COVARDIA (dedicado aos amigos do terror)
Cristian era calvo, curvado, um jovem velho, nem branco tampouco pardo, na verdade era pálido, opaco, se estivesse num casarão deserto à noite, qualquer um pensaria estar vendo um filme de terror.
O mês de Junho estava nublando, quase todos os dias. Cristian saía muito pouco de casa, mas, para ele ela estava abastecida o suficiente. O entregador de ração dos cachorros, viu pela janela da sala um enorme quadro, onde aparecia a imagem de um homem bem apessoado, com esposa e filha, o rapaz reparou que o homem se parecia com Cristian, provavelmente devia ser algum parente.
Ah! Se soubessem a história de Cristian, entenderiam o porquê daquela aparência de escombro humano. Só estava presente neste plano terreno, por uma insistência cômica de Deus. Ter perdido a mulher da sua vida e, o fruto d'um amor imenso numa tacada só, foi dilacerante e ele não se recuperava, talvez nem quisesse na verdade.
O barco onde a sua Carol estava com a sua risonha Belle, de apenas dois aninhos, fora abalroado por uma lancha cheia de bêbados, as duas não tiveram a menor chance. Eles moravam numa ilha e era habitual, ir e vir da cidade de barco, quando soube da notícia, Cristian morreu junto com elas, só que em vida, nada mais tinha sentido, cor ou sabor, seguia em frente pois não saberia andar de lado ou pra trás.
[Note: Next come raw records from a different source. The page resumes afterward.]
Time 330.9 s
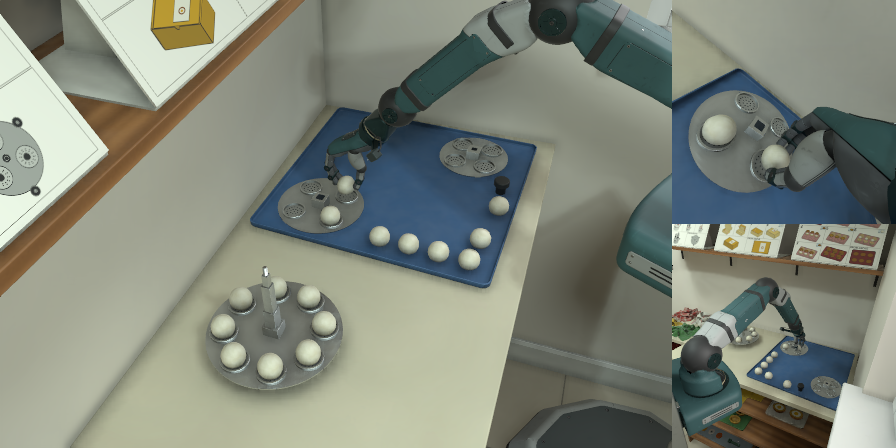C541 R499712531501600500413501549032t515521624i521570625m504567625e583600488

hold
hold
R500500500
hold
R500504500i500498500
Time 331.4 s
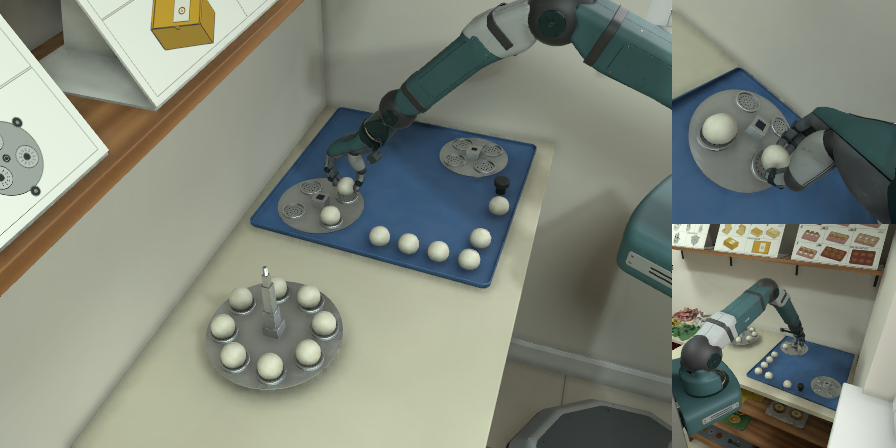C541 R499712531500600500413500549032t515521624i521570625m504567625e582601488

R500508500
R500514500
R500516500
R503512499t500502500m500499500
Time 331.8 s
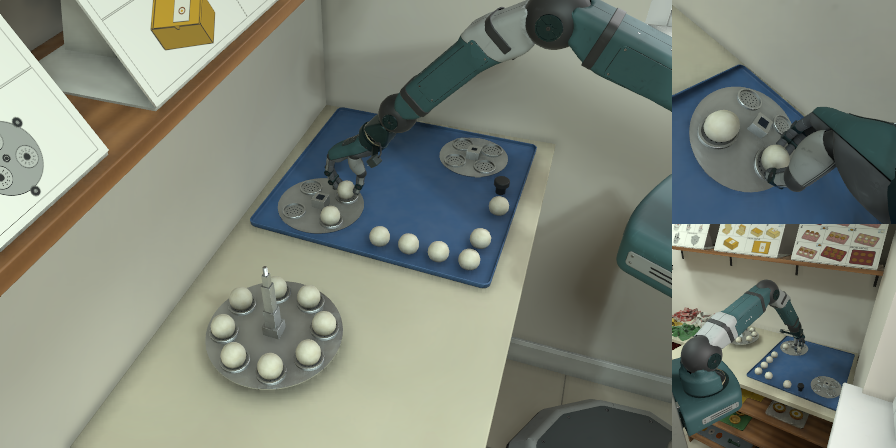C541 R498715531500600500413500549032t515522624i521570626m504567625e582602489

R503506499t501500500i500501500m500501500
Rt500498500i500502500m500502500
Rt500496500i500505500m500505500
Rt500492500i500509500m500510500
O mais triste e cruel para Cristian, foi descobrir que o acidente fora fruto de uma aposta entre os rapazes irresponsáveis,. A mais pura covardia, mas, todos eram filhinhos mimados de ricos empresários, a investigação não deu em nada.
Cristian só descobriu que havia sido uma aposta, pois bêbado fala demais e um deles, estava no mesmo armazém em que ele havia ido comprar cigarros e assim, ele acabou ouvindo sem querer.
Pode-se imaginar o ódio que se instalou dentro do peito rasgado de Cristian, só que matá-los ou reabrir o processo, até mesmo escrachá-los na internet, nada disso traria Carol e a sua Belle de volta.
Alguns dirão que ele foi covarde, mas, o que Cristian sentia era uma enorme culpa, por não ter podido protegê-las, o que na sua concepção era sua função primordial, então, definhava, fumava o mundo, pouco se alimentava. O que restava dele, se comparado à foto do quadro exposto na sala, era um negativo embaçado, onde se via um ser fora de foco, que simplesmente havia desistido de viver.